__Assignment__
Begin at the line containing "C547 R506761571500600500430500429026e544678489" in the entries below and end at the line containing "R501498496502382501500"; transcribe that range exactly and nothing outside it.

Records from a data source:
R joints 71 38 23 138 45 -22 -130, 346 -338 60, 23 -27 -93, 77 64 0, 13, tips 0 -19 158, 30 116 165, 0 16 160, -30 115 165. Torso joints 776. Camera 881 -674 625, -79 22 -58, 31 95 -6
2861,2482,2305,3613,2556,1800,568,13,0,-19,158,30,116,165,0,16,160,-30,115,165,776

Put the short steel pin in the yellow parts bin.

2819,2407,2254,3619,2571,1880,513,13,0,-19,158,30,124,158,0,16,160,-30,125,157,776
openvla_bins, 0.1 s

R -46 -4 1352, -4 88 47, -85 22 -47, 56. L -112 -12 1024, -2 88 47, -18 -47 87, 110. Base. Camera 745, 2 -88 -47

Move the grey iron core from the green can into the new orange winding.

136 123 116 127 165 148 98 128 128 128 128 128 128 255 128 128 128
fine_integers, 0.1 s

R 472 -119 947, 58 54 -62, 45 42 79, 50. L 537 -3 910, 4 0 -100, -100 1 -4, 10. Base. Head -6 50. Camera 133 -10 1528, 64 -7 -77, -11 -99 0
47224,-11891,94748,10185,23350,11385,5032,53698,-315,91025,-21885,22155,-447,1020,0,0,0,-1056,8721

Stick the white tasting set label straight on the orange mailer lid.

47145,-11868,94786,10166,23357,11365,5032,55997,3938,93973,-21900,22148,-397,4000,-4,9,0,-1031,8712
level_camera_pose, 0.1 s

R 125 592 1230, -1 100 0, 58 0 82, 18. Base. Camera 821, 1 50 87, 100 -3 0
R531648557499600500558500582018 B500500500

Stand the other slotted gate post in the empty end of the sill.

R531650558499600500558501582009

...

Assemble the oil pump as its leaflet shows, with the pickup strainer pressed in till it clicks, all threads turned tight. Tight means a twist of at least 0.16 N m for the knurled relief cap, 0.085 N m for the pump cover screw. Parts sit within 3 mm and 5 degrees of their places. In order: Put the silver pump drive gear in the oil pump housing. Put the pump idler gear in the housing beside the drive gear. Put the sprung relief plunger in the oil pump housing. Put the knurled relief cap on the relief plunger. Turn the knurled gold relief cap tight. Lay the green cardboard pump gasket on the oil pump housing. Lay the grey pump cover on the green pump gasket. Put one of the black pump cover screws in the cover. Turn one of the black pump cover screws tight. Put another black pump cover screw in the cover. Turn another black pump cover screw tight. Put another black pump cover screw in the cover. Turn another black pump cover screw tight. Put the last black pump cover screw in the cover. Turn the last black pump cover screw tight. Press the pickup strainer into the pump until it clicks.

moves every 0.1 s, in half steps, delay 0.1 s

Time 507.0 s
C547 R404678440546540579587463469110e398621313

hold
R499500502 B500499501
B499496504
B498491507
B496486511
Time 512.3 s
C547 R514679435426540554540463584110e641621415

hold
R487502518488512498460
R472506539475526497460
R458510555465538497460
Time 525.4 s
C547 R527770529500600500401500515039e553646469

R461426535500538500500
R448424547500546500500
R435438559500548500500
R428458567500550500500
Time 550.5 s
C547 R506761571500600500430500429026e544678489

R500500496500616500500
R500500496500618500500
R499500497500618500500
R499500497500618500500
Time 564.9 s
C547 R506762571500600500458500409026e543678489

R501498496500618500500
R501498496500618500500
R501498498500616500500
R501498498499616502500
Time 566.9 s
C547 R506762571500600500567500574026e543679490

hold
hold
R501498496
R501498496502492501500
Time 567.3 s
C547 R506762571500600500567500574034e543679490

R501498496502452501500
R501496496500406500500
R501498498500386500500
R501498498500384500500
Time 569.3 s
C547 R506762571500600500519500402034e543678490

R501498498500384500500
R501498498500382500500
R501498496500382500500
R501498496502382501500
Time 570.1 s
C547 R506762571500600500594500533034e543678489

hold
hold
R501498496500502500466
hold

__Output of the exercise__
C547 R506761571500600500430500429026e544678489

R500500496500616500500
R500500496500618500500
R499500497500618500500
R499500497500618500500
Time 564.9 s
C547 R506762571500600500458500409026e543678489

R501498496500618500500
R501498496500618500500
R501498498500616500500
R501498498499616502500
Time 566.9 s
C547 R506762571500600500567500574026e543679490

hold
hold
R501498496
R501498496502492501500
Time 567.3 s
C547 R506762571500600500567500574034e543679490

R501498496502452501500
R501496496500406500500
R501498498500386500500
R501498498500384500500
Time 569.3 s
C547 R506762571500600500519500402034e543678490

R501498498500384500500
R501498498500382500500
R501498496500382500500
R501498496502382501500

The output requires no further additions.